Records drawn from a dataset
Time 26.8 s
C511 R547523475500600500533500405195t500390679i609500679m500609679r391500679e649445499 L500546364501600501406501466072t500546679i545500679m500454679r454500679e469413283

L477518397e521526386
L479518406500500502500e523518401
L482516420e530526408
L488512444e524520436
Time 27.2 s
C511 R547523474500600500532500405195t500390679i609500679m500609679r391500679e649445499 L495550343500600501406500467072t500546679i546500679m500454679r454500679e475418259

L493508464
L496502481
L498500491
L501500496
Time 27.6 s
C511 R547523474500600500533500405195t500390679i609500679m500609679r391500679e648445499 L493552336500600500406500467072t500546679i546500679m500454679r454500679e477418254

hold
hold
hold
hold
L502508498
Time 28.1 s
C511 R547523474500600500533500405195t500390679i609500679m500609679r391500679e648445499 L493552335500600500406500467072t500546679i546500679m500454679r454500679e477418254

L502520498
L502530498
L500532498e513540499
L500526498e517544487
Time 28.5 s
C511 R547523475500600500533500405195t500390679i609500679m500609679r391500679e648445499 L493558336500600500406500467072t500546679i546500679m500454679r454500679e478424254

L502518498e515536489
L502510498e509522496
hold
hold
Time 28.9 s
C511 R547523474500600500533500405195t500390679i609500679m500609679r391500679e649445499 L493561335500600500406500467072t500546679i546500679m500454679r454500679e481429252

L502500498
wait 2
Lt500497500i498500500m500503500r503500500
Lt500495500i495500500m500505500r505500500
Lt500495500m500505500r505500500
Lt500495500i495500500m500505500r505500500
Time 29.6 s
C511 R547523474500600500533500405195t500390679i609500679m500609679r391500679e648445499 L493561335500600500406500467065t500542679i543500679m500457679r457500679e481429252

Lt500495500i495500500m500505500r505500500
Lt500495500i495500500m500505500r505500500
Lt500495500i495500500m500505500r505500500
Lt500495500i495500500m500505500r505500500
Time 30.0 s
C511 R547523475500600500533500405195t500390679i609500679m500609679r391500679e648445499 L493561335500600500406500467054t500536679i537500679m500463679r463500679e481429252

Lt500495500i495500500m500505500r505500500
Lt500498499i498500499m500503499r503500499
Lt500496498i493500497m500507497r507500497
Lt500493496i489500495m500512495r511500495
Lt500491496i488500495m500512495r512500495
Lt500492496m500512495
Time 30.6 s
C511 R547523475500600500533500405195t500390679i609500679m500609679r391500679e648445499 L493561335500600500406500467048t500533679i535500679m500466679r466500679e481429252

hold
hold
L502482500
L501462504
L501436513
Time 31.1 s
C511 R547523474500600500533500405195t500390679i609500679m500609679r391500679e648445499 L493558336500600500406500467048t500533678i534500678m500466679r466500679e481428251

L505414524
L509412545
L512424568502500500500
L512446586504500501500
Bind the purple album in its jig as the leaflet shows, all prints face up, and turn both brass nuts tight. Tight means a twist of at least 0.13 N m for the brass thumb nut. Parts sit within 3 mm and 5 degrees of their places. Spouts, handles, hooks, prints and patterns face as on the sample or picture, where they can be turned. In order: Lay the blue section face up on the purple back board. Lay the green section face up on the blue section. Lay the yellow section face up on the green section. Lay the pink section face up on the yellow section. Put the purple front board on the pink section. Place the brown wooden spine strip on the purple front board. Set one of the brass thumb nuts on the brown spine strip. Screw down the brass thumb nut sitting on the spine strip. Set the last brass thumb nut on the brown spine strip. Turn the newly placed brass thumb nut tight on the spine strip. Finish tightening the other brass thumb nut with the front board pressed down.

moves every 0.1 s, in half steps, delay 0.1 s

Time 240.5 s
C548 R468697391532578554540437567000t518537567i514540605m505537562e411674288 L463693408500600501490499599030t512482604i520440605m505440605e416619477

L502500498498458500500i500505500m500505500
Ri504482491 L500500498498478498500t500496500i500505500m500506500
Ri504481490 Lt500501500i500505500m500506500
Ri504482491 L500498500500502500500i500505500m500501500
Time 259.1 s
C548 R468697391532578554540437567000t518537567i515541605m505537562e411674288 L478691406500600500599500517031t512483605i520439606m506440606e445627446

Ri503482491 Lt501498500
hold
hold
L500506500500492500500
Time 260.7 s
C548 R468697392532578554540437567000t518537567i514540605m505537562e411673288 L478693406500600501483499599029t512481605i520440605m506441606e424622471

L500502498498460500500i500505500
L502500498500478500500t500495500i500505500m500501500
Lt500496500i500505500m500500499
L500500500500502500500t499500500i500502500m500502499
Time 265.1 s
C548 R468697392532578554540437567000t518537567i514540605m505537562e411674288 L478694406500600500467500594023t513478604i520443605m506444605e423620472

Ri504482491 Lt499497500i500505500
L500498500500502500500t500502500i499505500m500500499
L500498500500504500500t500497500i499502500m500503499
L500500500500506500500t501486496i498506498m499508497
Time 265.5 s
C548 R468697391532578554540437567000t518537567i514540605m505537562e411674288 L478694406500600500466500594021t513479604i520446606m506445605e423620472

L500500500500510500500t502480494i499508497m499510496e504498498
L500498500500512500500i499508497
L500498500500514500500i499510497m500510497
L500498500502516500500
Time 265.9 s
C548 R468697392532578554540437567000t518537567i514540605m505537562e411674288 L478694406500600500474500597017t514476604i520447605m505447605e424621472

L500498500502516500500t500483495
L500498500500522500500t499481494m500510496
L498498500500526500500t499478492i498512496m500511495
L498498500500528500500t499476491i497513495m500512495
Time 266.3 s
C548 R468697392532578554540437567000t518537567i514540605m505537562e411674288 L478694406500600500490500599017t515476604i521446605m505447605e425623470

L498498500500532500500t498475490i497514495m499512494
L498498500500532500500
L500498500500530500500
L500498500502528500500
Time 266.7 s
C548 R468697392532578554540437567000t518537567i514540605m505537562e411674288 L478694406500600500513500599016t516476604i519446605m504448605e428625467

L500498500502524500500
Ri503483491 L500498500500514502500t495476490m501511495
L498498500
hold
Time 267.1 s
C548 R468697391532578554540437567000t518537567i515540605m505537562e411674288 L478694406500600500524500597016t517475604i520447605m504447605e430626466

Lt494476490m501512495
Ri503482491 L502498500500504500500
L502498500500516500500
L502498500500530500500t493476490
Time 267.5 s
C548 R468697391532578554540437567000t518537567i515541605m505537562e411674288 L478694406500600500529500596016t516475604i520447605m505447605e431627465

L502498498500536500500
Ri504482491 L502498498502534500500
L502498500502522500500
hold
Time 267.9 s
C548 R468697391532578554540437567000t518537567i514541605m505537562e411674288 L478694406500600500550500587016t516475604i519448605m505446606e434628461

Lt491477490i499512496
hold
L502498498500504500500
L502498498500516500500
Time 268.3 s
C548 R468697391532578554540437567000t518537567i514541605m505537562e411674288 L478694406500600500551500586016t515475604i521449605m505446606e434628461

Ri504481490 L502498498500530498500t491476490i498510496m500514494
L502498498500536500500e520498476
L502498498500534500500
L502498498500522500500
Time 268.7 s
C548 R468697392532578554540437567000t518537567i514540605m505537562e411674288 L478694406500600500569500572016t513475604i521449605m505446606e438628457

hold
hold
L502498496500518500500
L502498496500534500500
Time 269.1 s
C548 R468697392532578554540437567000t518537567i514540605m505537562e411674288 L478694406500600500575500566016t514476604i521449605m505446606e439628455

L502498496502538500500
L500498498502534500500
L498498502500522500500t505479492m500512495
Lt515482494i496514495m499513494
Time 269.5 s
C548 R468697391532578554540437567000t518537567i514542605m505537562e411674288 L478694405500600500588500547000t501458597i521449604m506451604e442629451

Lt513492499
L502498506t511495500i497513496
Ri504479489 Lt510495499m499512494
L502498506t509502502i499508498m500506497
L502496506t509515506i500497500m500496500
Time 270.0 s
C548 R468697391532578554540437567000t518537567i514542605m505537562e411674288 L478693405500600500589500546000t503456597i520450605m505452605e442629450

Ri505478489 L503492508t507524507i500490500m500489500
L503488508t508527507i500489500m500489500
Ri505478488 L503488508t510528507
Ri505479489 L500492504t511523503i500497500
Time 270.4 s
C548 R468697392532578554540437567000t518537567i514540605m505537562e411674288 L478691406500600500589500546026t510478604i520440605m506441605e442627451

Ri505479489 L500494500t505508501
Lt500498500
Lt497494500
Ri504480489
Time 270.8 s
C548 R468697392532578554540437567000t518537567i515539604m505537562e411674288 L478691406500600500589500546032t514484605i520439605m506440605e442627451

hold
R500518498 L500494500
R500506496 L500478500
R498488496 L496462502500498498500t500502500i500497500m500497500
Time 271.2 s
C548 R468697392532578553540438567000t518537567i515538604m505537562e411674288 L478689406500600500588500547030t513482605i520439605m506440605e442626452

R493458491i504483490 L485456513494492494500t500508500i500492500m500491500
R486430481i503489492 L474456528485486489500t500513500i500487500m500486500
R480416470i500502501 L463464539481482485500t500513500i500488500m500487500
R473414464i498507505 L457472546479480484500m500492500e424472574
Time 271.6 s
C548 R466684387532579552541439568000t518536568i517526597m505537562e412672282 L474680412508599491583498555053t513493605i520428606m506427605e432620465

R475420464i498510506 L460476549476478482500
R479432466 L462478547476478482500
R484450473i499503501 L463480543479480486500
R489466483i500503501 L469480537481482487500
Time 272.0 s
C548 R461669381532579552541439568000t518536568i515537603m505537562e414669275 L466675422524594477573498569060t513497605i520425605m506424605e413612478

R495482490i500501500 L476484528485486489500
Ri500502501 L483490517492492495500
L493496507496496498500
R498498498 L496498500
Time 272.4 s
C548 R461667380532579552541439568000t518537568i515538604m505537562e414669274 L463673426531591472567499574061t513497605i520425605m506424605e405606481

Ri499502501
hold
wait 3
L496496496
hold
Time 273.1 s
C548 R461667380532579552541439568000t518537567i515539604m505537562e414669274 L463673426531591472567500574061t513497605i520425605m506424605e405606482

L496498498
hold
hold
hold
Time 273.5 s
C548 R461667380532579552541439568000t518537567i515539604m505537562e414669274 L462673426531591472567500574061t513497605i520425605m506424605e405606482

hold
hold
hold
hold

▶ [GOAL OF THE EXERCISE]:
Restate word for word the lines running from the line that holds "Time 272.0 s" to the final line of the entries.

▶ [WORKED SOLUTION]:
Time 272.0 s
C548 R461669381532579552541439568000t518536568i515537603m505537562e414669275 L466675422524594477573498569060t513497605i520425605m506424605e413612478

R495482490i500501500 L476484528485486489500
Ri500502501 L483490517492492495500
L493496507496496498500
R498498498 L496498500
Time 272.4 s
C548 R461667380532579552541439568000t518537568i515538604m505537562e414669274 L463673426531591472567499574061t513497605i520425605m506424605e405606481

Ri499502501
hold
wait 3
L496496496
hold
Time 273.1 s
C548 R461667380532579552541439568000t518537567i515539604m505537562e414669274 L463673426531591472567500574061t513497605i520425605m506424605e405606482

L496498498
hold
hold
hold
Time 273.5 s
C548 R461667380532579552541439568000t518537567i515539604m505537562e414669274 L462673426531591472567500574061t513497605i520425605m506424605e405606482

hold
hold
hold
hold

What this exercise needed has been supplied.